Design and single-parameter adaptive fuzzy control of pneumatic lower limb exoskeleton with full state constraints

• Published in: Robotica Vol. 41; no. 3; pp. 995 - 1014
• Main Authors: Chen, Cheng, Huang, Jian, Tu, Xikai
• Format: Journal Article
• Language: English
• Published: Cambridge, UK Cambridge University Press 01.03.2023
• Subjects: Adaptive control; Artificial muscles; Closed loops; Compliance; Controllers; Design; Design parameters; Emerging Topics of Advanced Robotics and Mechatronics; Exoskeletons; Experiments; Feedback control; Fuzzy control; Gait; Hip joint; Liapunov functions; Neural networks; Rehabilitation; Robots; Simulation; Tracking control; Training; adaptive fuzzy control; lower limb exoskeleton; barrier Lyapunov function; Pneumatic artificial muscle (PAM)

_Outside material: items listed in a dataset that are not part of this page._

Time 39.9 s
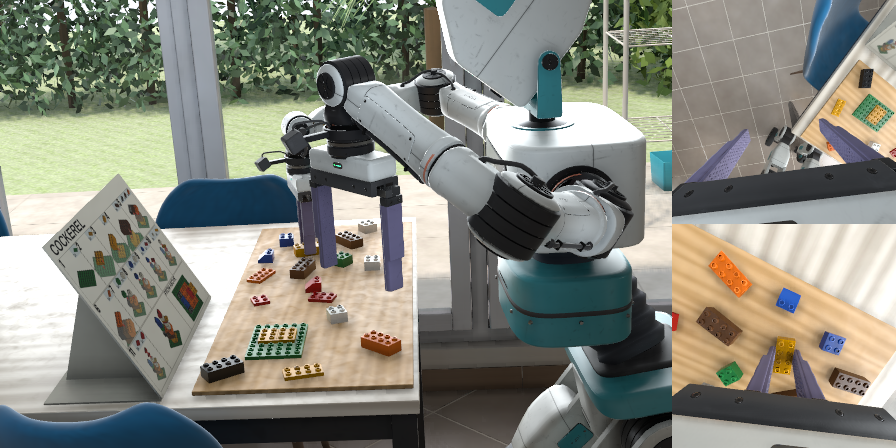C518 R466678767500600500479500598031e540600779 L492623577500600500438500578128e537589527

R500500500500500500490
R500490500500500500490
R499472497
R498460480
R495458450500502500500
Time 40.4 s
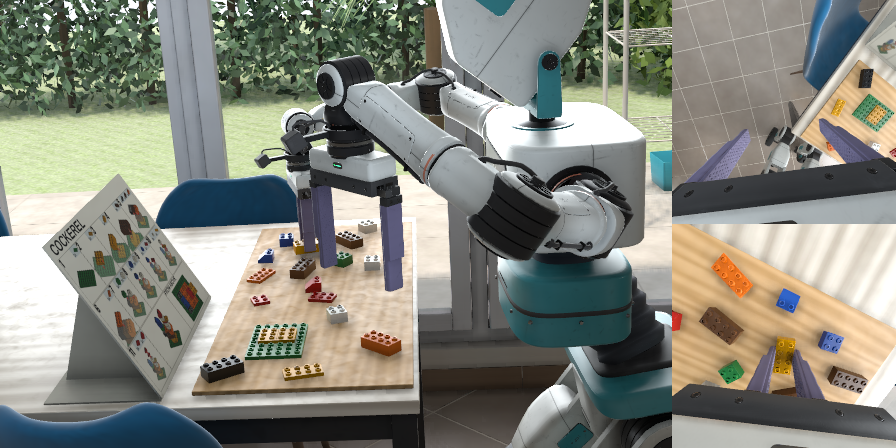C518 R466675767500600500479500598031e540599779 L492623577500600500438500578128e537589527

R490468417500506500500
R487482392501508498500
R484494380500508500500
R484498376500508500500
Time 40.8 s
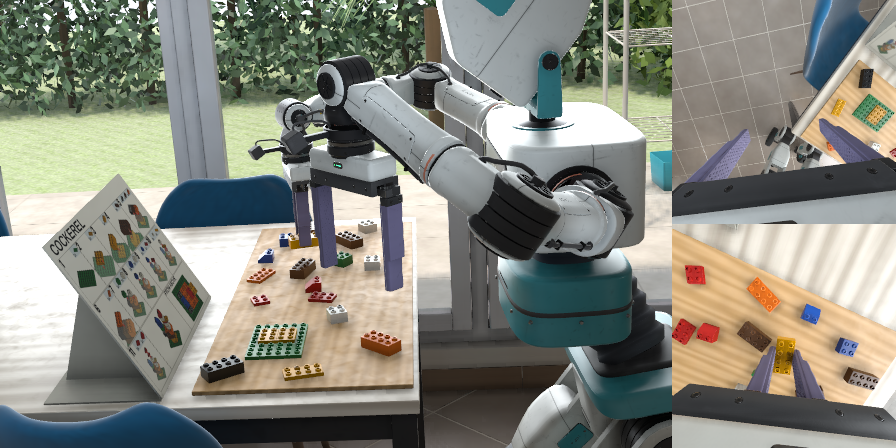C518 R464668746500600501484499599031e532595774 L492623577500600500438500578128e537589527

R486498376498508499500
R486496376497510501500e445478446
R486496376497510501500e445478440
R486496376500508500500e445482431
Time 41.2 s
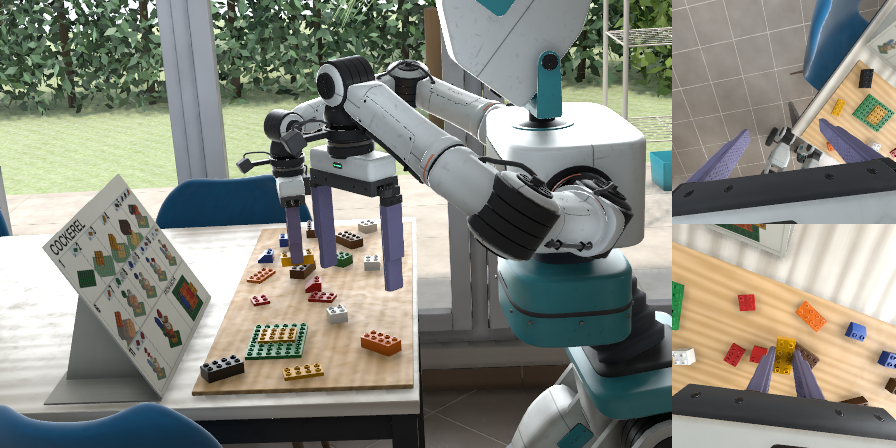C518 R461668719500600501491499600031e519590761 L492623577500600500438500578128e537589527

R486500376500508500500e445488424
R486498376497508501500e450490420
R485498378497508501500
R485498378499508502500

• ISSN: 0263-5747; 1469-8668
• DOI: 10.1017/S0263574722001229

With the excellent characteristic of intrinsic compliance, pneumatic artificial muscle can improve the interaction comfort of wearable robotic devices. This paper resolves the safety tracking control problem of a pneumatically actuated lower limb exoskeleton system. A single-parameter adaptive fuzzy control strategy is proposed with high control precision and full state constraints for the safe gait training tasks. Based on the barrier Lyapunov function, all signals in the closed-loop system can be bounded in finite time, which guarantees the deviation of the exoskeleton’s moving trajectory within a bounded range. Furthermore, with the proposed single-parameter adaptive law, the computational burden and the complexity of the control are reduced significantly. Finally, numerical simulations, no-load tracking experiments, and passive and active gait training experiments with healthy subjects validate the effectiveness of the proposed method.